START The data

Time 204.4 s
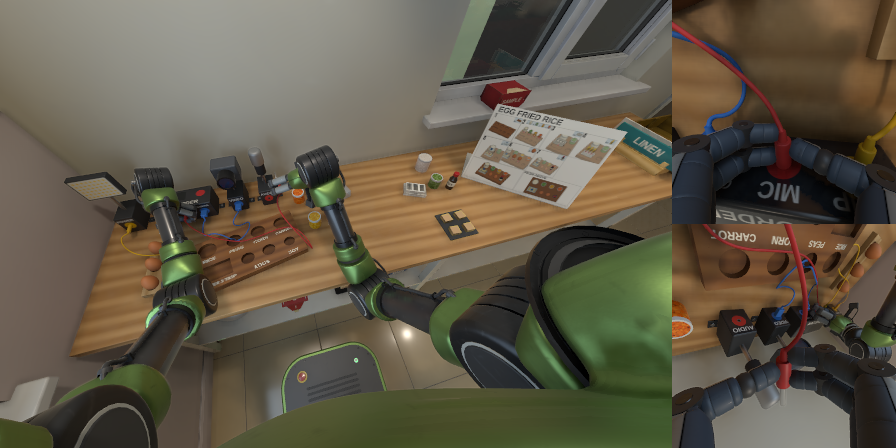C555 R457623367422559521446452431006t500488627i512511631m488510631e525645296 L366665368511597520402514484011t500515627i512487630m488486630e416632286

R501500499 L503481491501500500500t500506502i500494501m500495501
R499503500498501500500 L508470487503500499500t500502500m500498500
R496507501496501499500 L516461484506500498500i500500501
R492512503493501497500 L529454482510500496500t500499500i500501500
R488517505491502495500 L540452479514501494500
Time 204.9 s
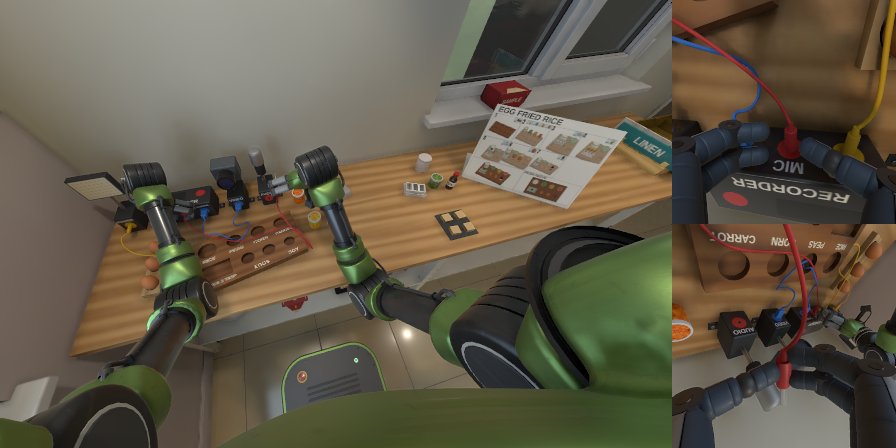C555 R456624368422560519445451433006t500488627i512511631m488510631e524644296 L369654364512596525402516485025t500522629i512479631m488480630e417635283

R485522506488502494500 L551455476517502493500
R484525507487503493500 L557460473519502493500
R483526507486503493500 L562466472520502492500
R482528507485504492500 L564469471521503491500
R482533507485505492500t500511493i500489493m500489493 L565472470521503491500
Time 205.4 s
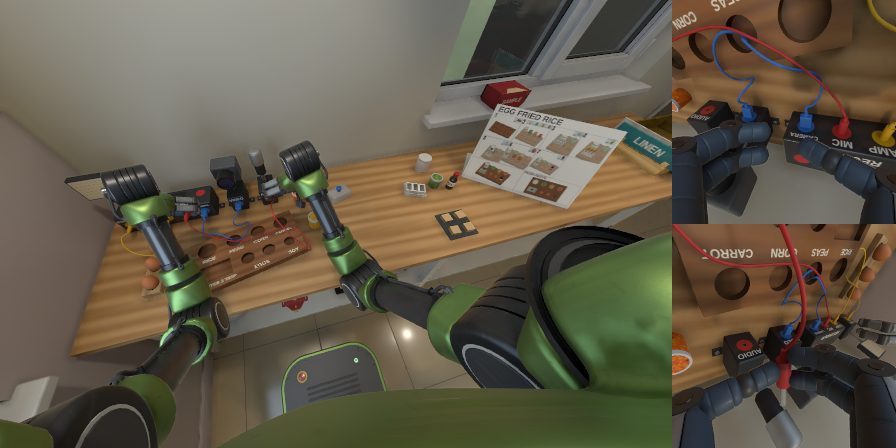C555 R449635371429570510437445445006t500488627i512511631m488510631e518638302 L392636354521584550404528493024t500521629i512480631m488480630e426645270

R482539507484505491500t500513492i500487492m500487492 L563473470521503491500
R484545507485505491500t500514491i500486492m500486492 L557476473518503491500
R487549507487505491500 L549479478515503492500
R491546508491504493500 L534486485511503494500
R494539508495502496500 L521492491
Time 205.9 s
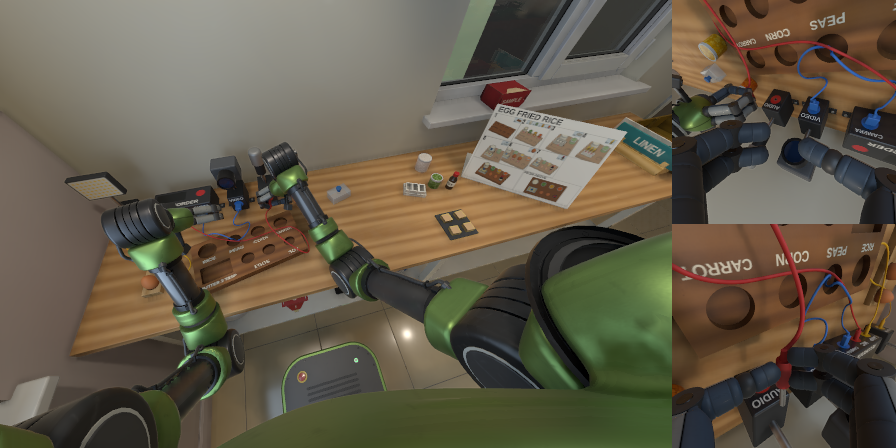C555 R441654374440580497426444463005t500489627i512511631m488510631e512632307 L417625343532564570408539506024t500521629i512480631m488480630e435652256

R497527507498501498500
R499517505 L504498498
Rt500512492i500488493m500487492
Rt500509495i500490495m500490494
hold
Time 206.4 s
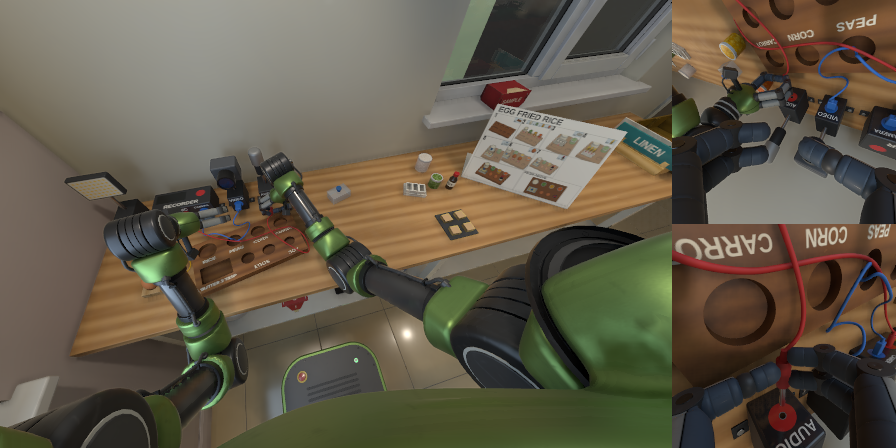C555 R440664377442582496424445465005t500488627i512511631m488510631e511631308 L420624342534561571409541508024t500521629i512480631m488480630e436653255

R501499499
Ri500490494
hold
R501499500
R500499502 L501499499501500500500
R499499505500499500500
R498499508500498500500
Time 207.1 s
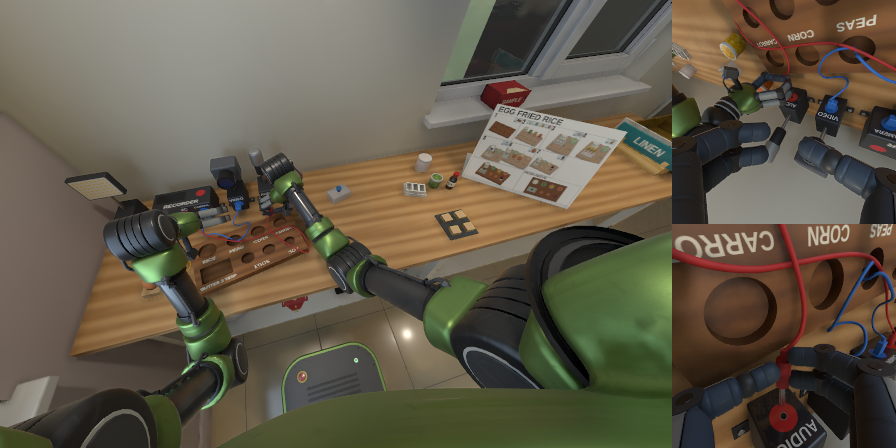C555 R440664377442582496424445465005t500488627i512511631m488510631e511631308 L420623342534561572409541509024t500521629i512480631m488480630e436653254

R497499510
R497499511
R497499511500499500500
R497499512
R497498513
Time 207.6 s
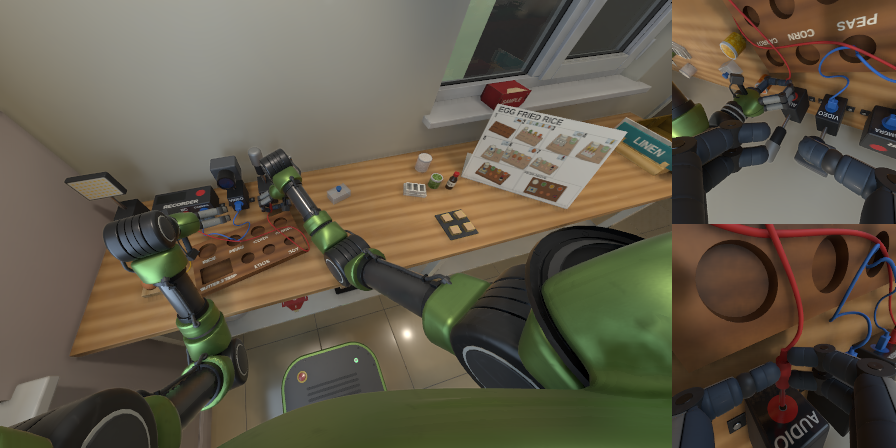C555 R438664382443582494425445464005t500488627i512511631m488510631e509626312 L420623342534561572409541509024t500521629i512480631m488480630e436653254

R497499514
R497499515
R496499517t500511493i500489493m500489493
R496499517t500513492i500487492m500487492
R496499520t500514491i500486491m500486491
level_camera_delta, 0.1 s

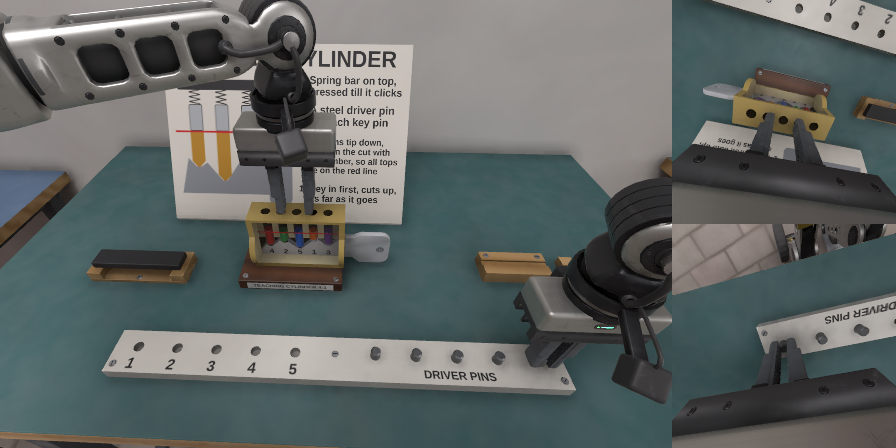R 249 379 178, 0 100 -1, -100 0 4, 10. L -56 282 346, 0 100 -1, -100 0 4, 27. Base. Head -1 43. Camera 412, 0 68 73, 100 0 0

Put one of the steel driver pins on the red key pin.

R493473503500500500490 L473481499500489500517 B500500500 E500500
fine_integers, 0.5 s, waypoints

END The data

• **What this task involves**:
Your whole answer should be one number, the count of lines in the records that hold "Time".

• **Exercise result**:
7